📖 Overview
The House of Sleep follows a group of university students in the 1980s and their later lives in the 1990s, alternating between these two time periods. The story centers on Sarah, who has narcolepsy, and her relationships with Robert, Terry, and Gregory during their time at Ashdown house - a college residence that later becomes a sleep clinic.
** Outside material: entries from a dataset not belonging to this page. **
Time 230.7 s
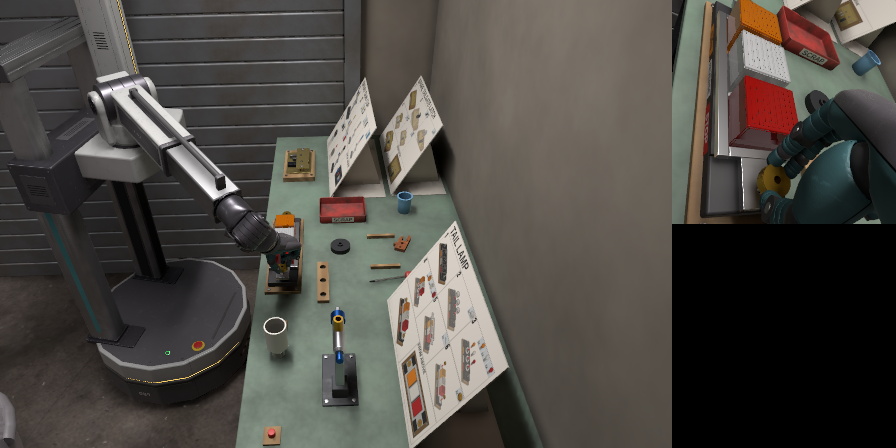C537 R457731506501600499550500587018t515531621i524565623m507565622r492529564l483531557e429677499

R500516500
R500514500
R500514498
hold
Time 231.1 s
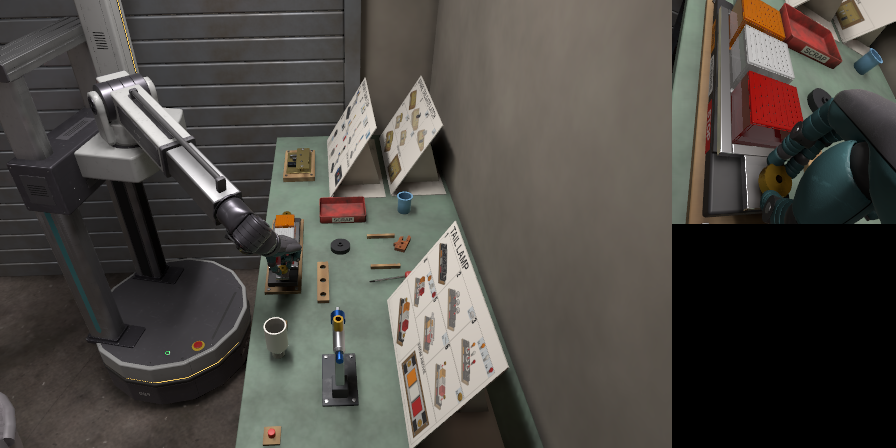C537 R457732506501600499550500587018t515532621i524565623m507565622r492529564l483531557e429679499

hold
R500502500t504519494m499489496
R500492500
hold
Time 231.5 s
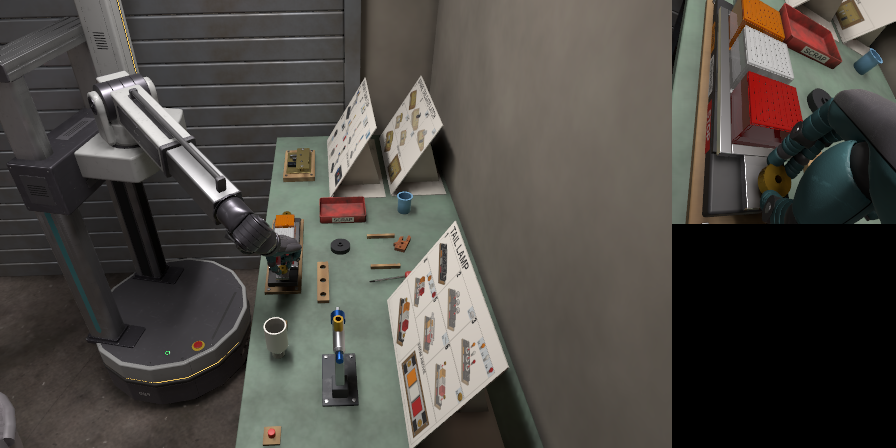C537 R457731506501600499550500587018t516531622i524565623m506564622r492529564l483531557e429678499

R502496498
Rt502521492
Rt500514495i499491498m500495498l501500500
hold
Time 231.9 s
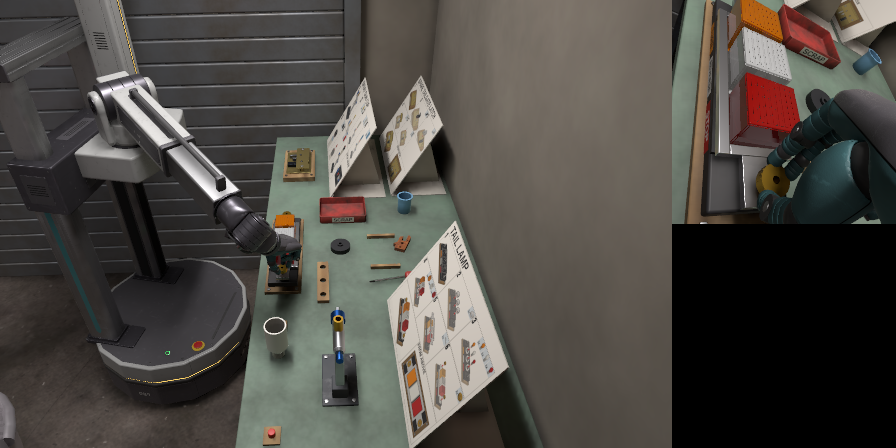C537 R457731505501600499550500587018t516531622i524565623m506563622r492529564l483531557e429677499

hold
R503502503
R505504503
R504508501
The characters' lives intersect through their connections to sleep and dreaming. Robert becomes obsessed with Sarah and her sleep condition, while Terry pursues a career as a film critic, and Gregory transforms into a sleep researcher with unconventional theories.
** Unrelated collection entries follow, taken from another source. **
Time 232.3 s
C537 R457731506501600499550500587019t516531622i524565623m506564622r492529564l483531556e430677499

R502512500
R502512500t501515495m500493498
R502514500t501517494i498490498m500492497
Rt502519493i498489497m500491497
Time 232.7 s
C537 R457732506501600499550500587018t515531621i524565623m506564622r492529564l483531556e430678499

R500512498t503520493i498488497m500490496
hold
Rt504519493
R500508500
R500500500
The narrative moves between past and present as the characters navigate love, loss, identity, and their relationship to consciousness. Questions about reality versus dreams, memory, and perception emerge as central concerns of the novel.
The House of Sleep explores how sleep and wakefulness shape human experience and blur the boundaries between truth and illusion. Through its structure and themes, the novel examines the ways people construct and reconstruct their understanding of both themselves and others.
👀 Reviews
Readers describe The House of Sleep as an intricate puzzle box that connects sleep disorders, identity, and relationships across two timelines. The complex structure rewards careful reading, with many noting they caught new details on second reads.
Readers appreciated:
- The gradual reveals and connections between characters
- Dark humor throughout
- Scientific details about sleep disorders
- The circular narrative structure
Common criticisms:
- First 50 pages can be confusing and slow
- Too many coincidences in the plot
- Some found the ending unsatisfying
- Characters felt difficult to connect with emotionally
Ratings:
Goodreads: 3.9/5 (9,800+ ratings)
Amazon: 4.2/5 (180+ ratings)
LibraryThing: 3.8/5 (600+ ratings)
"Like a dream itself - bizarre yet logical in its own way," wrote one Goodreads reviewer. Another noted: "The parallel narratives require patience but the payoff is worth it."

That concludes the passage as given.